Now, if your plan is to use a microcontroller with a built-in USB bus, for example, this idea does not work so well, since the data probably needs to go into the microcontroller in order to come out of the microcontroller's USB pins. But for many interface translations, this microcontroller as traffic cop idea is applicable.

So in the above (ROM, not mass storage) case, the one chip you would add would be a Flash or EEPROM. Something with 4 Mb or even 8 Mb is cheap these days. Then you just use the microcontroller to translate the address the Mac is supplying to whatever address you want to actually access on the EEPROM.

And that also brings up another thing. i could make a small little lightweight app you could run that would set the hardware to boot from the 64k rom or 128k rom.
because if i use an ATmega256, i could fit both ROMs in just the flash area. and use a control byte written into its eeprom to decide which one to boot from. simple enough, i would just have to give that control byte its own address space on the macintosh buss. just write a $01 or a $02 into that address space will determine which ROM to boot from.
Why not use an address in PRAM? I bet there's an unused one you could hijack.

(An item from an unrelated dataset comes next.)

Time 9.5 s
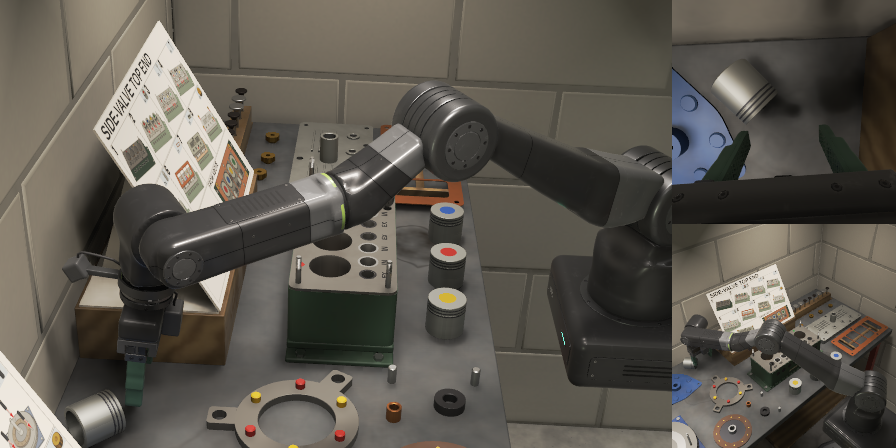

Then you'd just need a way for the ATmega256 to read the PRAM contents at boot up without interference from the 68000. I think there's a pin that will hold the 68000 inactive while the ATmega256 sneaks around behind its back.

Of course, if you follow this road to its conclusion, you'll figure out how to emulate the whole Mac in hardware, and simply build a replacement for all the slow hardware sitting in a microcontroller. :) But one thing at a time.

You might also want to take a look at the MCF522xx cold fire chips. The demo and development boards cost a bit ($99 & $300 respectively) but individually, the raw chips are cheap and the controllers are very capable.

 

techknight

Well-known member
I was working on an infocus projector unit that used coldfire microprocessors. but ill save that for another day another topic another forum. hehe.

As far as the idea i had, i was going to use the internal flash of the ATmega to hold the ROM images instead of an external chip, that way i can use less chips as possible. probably use a simple mainloop subroutine that looks at the address, does some simple address math and fetches the databyte on a read call. then the ports are switched on and outputted on the ports during an OE=true request. and anytime the OE is false, i tri-state the port outputs of the AVR into a high-Z state, probably not necessary but ill do it anyway. if i ran the atmega at 18 or 20mhz, it wouldnt really be a bottleneck for address/data fetches as the macintosh is running a mere 8mhz.